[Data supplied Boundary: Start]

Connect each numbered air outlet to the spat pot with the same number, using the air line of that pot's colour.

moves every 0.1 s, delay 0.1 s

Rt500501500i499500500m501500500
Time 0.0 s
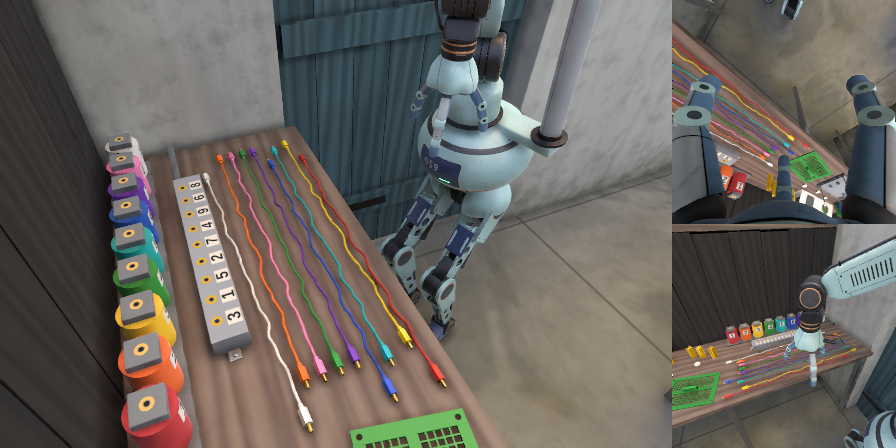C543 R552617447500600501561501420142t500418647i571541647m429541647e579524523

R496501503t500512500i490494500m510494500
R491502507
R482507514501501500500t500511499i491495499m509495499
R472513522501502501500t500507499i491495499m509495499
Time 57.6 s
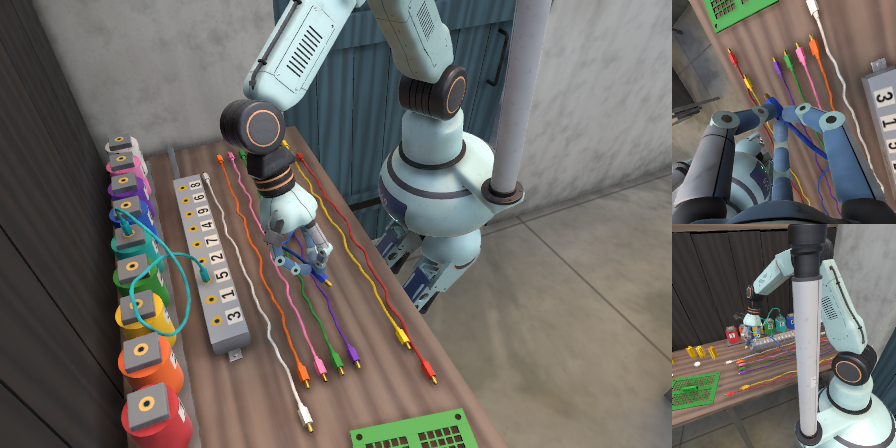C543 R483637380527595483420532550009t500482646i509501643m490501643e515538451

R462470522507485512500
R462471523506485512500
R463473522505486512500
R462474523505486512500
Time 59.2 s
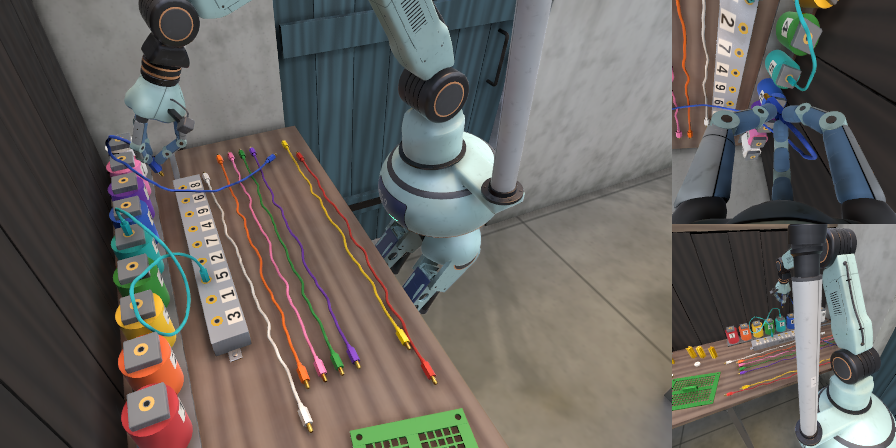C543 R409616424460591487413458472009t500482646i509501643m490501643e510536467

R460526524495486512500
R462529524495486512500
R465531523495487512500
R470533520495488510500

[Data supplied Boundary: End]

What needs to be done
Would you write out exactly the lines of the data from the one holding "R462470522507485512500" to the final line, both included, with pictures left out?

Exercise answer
R462470522507485512500
R462471523506485512500
R463473522505486512500
R462474523505486512500
Time 59.2 s
C543 R409616424460591487413458472009t500482646i509501643m490501643e510536467

R460526524495486512500
R462529524495486512500
R465531523495487512500
R470533520495488510500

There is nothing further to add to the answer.